Different hosts use different authentication mechanisms. These are host-imposed requirements, not choices BBDrop makes:

API key auth -- The host issues a permanent API key. BBDrop stores it encrypted and sends it with each request. No login step is needed. (Example: IMX.to API key mode.)
Token-based login -- BBDrop sends a username and password to the host's login endpoint and receives a session token. The token is cached (encrypted) with a configurable TTL and refreshed automatically when it expires. (Example: RapidGator, Keep2Share.)
Session-based login -- BBDrop posts credentials to a login form and receives session cookies. The cookies are reused across uploads within the same session. (Example: Filedot, Filespace.)

In all three cases, the underlying credential (API key or username/password pair) is stored using the same encryption layer described below. Session cookies and tokens are auth artifacts obtained from credentials -- they are cached for performance but regenerated when they expire.

Credential storage¶

Encryption¶

BBDrop encrypts sensitive credentials using Fernet symmetric encryption, which combines AES-128-CBC for confidentiality with HMAC-SHA256 for integrity. A single master key protects all credentials.

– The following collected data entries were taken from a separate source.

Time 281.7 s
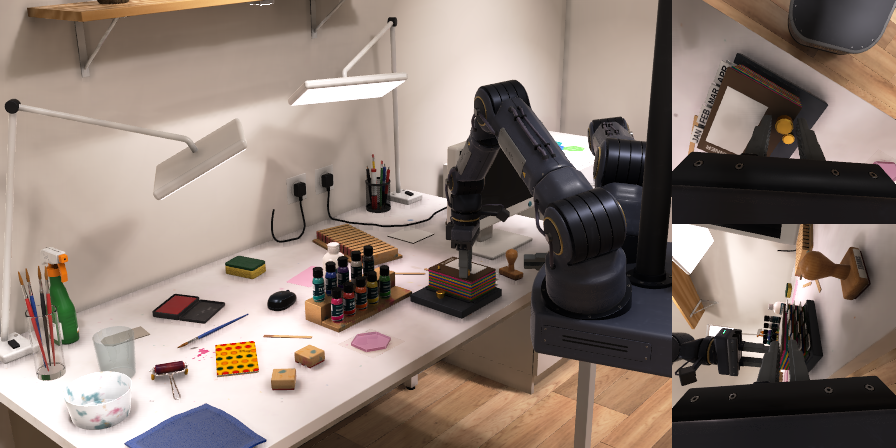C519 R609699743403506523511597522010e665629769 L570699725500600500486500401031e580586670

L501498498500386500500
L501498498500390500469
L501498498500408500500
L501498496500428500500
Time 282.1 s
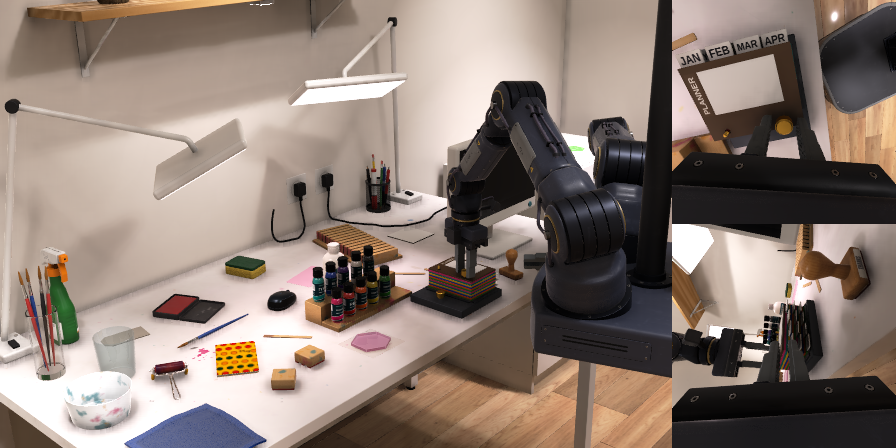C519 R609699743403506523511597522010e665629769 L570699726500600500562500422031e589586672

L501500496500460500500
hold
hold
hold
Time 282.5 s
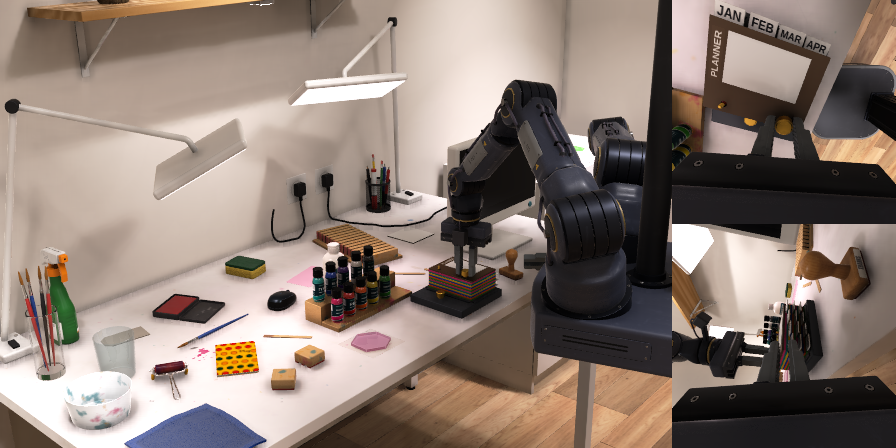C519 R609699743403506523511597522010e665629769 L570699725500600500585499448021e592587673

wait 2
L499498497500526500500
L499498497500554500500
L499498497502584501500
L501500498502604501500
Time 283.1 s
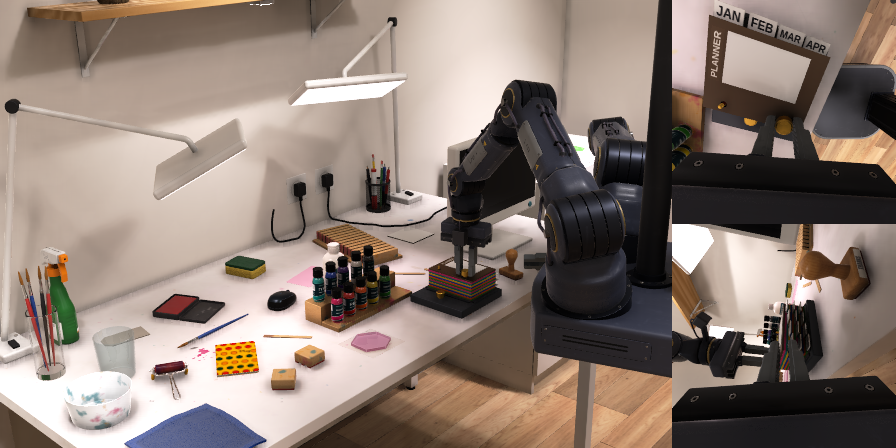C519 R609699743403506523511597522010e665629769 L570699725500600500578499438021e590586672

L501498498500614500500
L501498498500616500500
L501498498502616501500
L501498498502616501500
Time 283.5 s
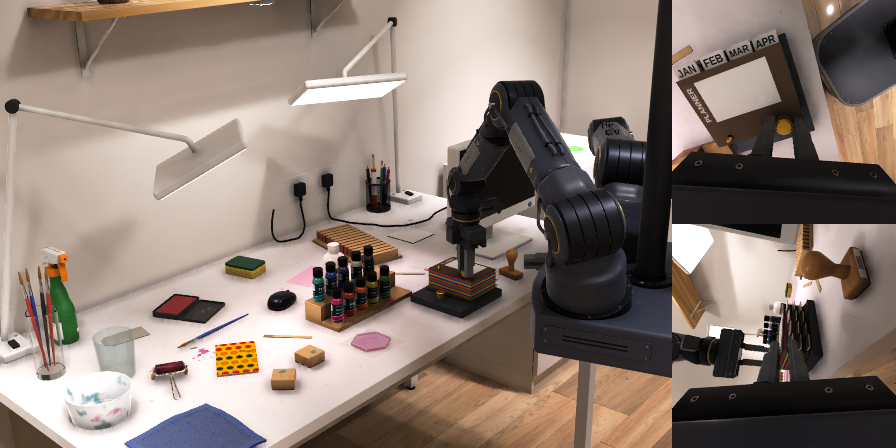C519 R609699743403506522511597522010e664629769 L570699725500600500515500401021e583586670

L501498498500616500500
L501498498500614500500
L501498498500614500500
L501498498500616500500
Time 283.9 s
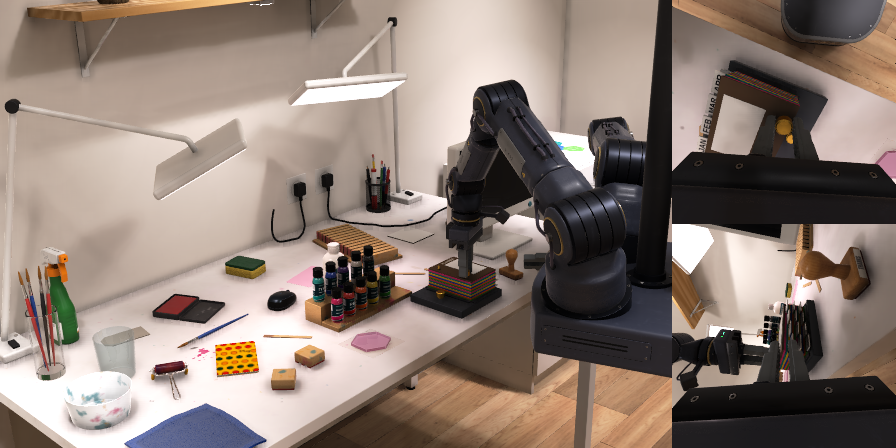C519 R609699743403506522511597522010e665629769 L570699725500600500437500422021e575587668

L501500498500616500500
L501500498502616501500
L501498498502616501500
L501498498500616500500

The encryption flow works as follows:

Master key generation -- On first run, BBDrop generates a 256-bit master key using the OS cryptographic random number generator (secrets.token_bytes(32)). This is a CSPRNG (cryptographically secure pseudorandom number generator) -- not derived from any predictable input.
Master key storage -- The master key is stored in the OS keyring: Windows Credential Manager, macOS Keychain, or Linux Secret Service (via D-Bus). The master key never touches disk in plaintext.
Credential encryption -- When you save a password, BBDrop encrypts it with Fernet(master_key).encrypt() and stores the encrypted blob in the OS keyring alongside the master key.
Credential decryption -- When a credential is needed, BBDrop retrieves the master key from the keyring, then decrypts the credential blob. The master key is cached in process memory after first access (protected by a threading lock for thread safety).

Why the OS keyring¶

The OS keyring provides hardware-backed or user-session-scoped protection depending on the platform:

Windows Credential Manager -- Encrypted with the user's login credentials via DPAPI. Other user accounts on the same machine cannot read the stored keys.
macOS Keychain -- Protected by the user's login keychain, which is locked when the user logs out.
Linux Secret Service -- Typically backed by GNOME Keyring or KDE Wallet, encrypted with the user's session credentials.

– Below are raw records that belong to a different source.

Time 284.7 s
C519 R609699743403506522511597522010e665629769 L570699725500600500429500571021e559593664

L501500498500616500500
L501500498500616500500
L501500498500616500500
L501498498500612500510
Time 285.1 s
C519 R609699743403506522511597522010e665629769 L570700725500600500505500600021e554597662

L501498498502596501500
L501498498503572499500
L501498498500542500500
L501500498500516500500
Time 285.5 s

Storing the master key in the keyring means an attacker who obtains the encrypted credential blobs (for example, from a backup) cannot decrypt them without also compromising the OS user session.

Legacy migration¶

Older versions of BBDrop derived the encryption key from SHA-256(username + hostname), which is predictable. On first run after upgrade, BBDrop performs a one-time migration: it decrypts all existing credentials with the old key, re-encrypts them with a fresh CSPRNG key, stores the new key in the OS keyring, and removes credentials from QSettings. This migration is automatic and transparent.

Transport security¶

All HTTP connections use TLS 1.2 or later with certificate verification:

requests (used by IMX.to) -- Verifies certificates against the certifi CA bundle by default.
pycurl (used by TurboImageHost, Pixhost, and all file hosts) -- Explicitly configured with SSL_VERIFYPEER=1, SSL_VERIFYHOST=2, and CAINFO pointing to the certifi CA bundle.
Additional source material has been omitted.